Most systems are PA/EL (Dynamo, Cassandra) or PC/EC (traditional RDBMS). Very few are PC/EL — high consistency with low latency requires significant engineering investment (Google Spanner achieves this with atomic clocks and a global transaction layer).

Takeaway: Partition tolerance is mandatory — you always choose between CP and AP. During normal operation, the tradeoff is latency vs consistency. CAP is a ceiling, not a choice between three things. Real systems let you tune per-operation.


Consistency Models: The Full Spectrum

"Consistent" means different things at different levels. These are the models you'll encounter, from strongest to weakest:

Linearizability (Strong Consistency)

Linearizability is the strongest model. It guarantees that the system behaves as if there is a single copy of the data, and every operation appears to take effect atomically at a single point in time between its start and completion.

Timeline:

Client A:  [Write x=1]────────────────────────────────▶
Client B:          [Read x]──────────▶  must return 1
Client C:                    [Read x]──▶  must return 1

Once a write completes, every subsequent read on any node sees that write. No exceptions. No "maybe you'll see the old value."

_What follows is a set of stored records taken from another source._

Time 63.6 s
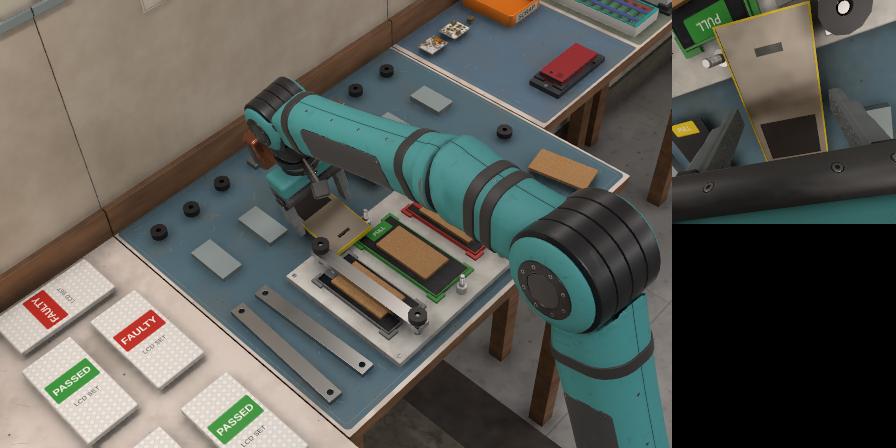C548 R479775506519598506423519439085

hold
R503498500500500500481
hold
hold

This is what single-node ACID databases give you. It's also what ZooKeeper, etcd, and Google Spanner give you — at significant cost in latency and availability.

The cost: every write must be acknowledged by a quorum of replicas before returning success. If a replica is slow, your write is slow. If enough replicas are unreachable, your write fails entirely.

Causal Consistency

Causal consistency is weaker than linearizability but preserves something important: cause and effect. If operation A causally precedes operation B (A happened before B, or B was triggered by the result of A), then every node sees A before B.

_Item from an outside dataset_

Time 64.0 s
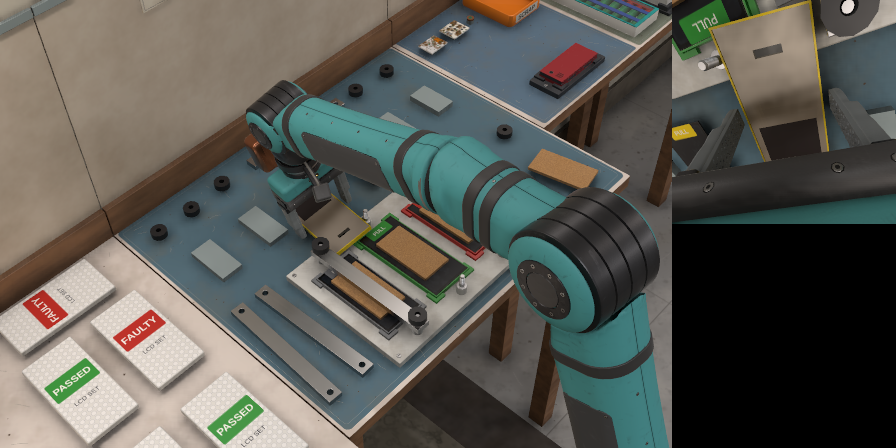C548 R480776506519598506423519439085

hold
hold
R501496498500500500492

Client A posts a message:     [Write: "Hello"]
Client B replies:             [Write: "Hi there!"] ← causally depends on A's write

Causal consistency guarantees:
  Any node that serves "Hi there!" MUST also show "Hello"
  No one sees a reply before the original message

Events that are causally independent — two users posting unrelated messages — can appear in different orders on different nodes. That's fine. The causal chain is what matters.

This maps naturally to human communication. Replies should come after originals. Comments should come after posts. Causal consistency enforces this without requiring global synchronization.

MongoDB's causally consistent sessions and Cassandra's lightweight transactions approximate this model.

Read-Your-Own-Writes

A weaker but practically critical guarantee: after you write something, you always see your own write in subsequent reads, even if other users might temporarily see the old value.

User changes their profile picture:

User's perspective (read-your-own-writes):
  Write new picture ──▶ Read profile ──▶ sees new picture ✓

Other user's perspective (eventual consistency):
  Read profile ──▶ might see old picture temporarily ✓ (acceptable)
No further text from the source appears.